Monday, May 27, 2013

More info on the CAP Pipeline to Green Valley Kerfuffle

As I briefly mentioned in my previous post, the City of Tucson is looking at setting up some policy guidance (pdf) to help them evaluate proposals to hook into a pipeline, jointly owned by the city and the Central Arizona Water Conservation District (the CAP), at the end of the CAP canal/pipeline south of Tucson.  Nothing is set in stone yet - the Mayor and Council instructed staff to make some modifications to the criteria they considered, then bring it back for a vote sometime this summer.  But there has been plenty of grandstanding about what is best for the city, what is best for our shared aquifer, and who is a good steward of our resources.  I jumped into the fray myself last week by submitting a guest opinion that was published in the local paper.

While some people will insist that this isn't about one group we like (Farmer's Investment Co., or FICO, who own large pecan orchards in that area) against another group we don't like (Community Water Co. of Green Valley, or CWC, who is the major municipal water provider in Green Valley and have teamed up with the owners of the Rosemont Mine in their proposal to pipe CAP water south and recharge the aquifer with it) all the discussion so far has been focused on just that.  The intent of my opinion piece was to bring the discussion focus back to the importance of regional water resource management. 

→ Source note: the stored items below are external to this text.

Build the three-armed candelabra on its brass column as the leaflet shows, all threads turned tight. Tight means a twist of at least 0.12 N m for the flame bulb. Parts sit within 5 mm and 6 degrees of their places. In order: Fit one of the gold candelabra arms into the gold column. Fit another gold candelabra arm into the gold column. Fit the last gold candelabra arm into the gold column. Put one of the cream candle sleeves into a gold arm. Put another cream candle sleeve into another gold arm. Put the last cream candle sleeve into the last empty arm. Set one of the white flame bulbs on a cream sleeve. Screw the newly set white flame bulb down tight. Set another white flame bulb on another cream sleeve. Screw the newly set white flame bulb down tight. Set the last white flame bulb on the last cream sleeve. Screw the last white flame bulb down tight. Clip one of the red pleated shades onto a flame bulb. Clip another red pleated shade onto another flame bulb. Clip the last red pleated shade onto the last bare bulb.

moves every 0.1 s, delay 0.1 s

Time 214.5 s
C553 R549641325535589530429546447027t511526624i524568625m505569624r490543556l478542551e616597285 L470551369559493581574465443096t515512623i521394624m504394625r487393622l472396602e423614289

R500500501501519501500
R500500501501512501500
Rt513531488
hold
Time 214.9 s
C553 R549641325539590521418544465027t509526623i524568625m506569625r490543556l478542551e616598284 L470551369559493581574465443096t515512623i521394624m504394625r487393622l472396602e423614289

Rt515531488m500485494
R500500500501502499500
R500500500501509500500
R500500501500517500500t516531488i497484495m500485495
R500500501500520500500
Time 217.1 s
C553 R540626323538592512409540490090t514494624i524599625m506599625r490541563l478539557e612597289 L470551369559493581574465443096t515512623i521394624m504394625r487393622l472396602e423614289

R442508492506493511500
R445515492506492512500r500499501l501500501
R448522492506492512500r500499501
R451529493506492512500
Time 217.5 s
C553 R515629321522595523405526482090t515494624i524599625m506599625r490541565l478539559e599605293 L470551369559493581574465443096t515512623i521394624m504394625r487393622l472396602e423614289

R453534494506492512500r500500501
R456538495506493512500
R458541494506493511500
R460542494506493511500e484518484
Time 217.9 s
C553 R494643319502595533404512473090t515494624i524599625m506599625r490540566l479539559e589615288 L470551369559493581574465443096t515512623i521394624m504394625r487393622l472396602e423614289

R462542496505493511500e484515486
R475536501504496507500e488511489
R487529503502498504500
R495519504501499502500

FICO currently pumps over 25,000 acre-feet of groundwater to irrigate their orchards.  They have a state permit that allows them to take CAP water to offset their pumping (known as in-lieu recharge), which earns a water storage credit for the entity that sends them the CAP water.  Another mining company, Freeport-McMoRan, which operates a mine near Green Valley, would like to acquire CAP water that could be sent to the FICO orchards, thereby earning water storage credits for Freeport that they can market to groundwater pumpers within the AMA or simply use to offset their own groundwater pumping, which amounts to nearly 30,000 acre-feet annually.

CWC has current demands in their service area of about 2,600 acre-feet annually.  They have a CAP allocation of just over 2,800 acre-feet that they have been making payments on for years and would really like to start putting to use in their service area.  Their partner in the pipeline project, the Rosemont Copper Co., has offered to pay for a pipeline that can deliver CWCs water and enough water to offset Rosemont's proposed pumping in the area of 6,000 acre-feet.  Rosemont is awaiting approval of environmental studies that would allow them to begin mining for copper in an area about 30 miles east of Green Valley.  They have a permit from the state allowing them to pump the water they need for the mine near Green Valley then run it by a separate pipeline to where their mine is located.  Their permit includes no requirement to offset their pumping with recharge of renewable water, but they committed to doing so in hopes of convincing the locals that they are interested in conducting a "sustainable" mining operation - or at least as sustainable as mining can be.

The people in this community who are opposed to the Rosemont Mine (and they are legion) like to point out that because the mine's water extraction permit does not require offsetting recharge, their promises to the contrary don't amount to much.  That could be true, but a company that wants to be part of this community for many years probably wouldn't make idle promises on issues like that.  There is a somewhat perverse belief that sending the water to a pecan orchard to offset their pumping (and also earning a storage credit that will allow someone else to pump additional water from the aquifer) constitutes better resource management than replacing water that is going to be pumped in the future - I think they are generally equal from the perspective of aquifer management.  They also seem to have a belief that unsustainable groundwater pumping (if they are unable to engage in recharge) by the mine should help prevent it from being approved - I don't believe that is the case.  The rules governing environmental review of hardrock mining projects on federal land are designed to provide a thorough review of the environmental impacts of the project and find ways to mitigate those impacts where possible, but the end result of that process is eventual approval of the project in some form.  As long as a water source is available, it doesn't greatly impair any federal reserved water rights, and the necessary state permits are in place, that shouldn't be an issue in mine approval.

There is an enormous gap between the amount of water that is pumped out of the aquifer near Green Valley and the amount that is replaced annually.  Water levels in the aquifer are declining by as much as 4 feet a year.  This will lead to degradation of the aquifer, water quality problems (the existing mines in particular pump considerable amounts of water simply to contain the contamination they have already caused), land subsidence, and higher pumping costs in the future.  My point is that the more of that pumping you can offset with recharge the better off you will be in the long run.  I don't care who is pumping or why they are pumping.  If they are willing to recharge to offset some of it, it's a good thing for the aquifer.  And that aquifer is not only important for people in Green Valley, it's critical for Tucson as well because we are downstream from Green Valley. 

That is why I believe that good resource stewardship requires that the city permit anyone to connect to the pipeline who is committed to bringing water to that area and using it - either to reduce current or future pumping or to artificially recharge the water to offset the effects of that pumping to the aquifer.  Yes, Tucson needs to protect it's interest in existing projects they have in the area, but playing politics with the pipeline proposals does a huge disservice to overall, regional, water management goals.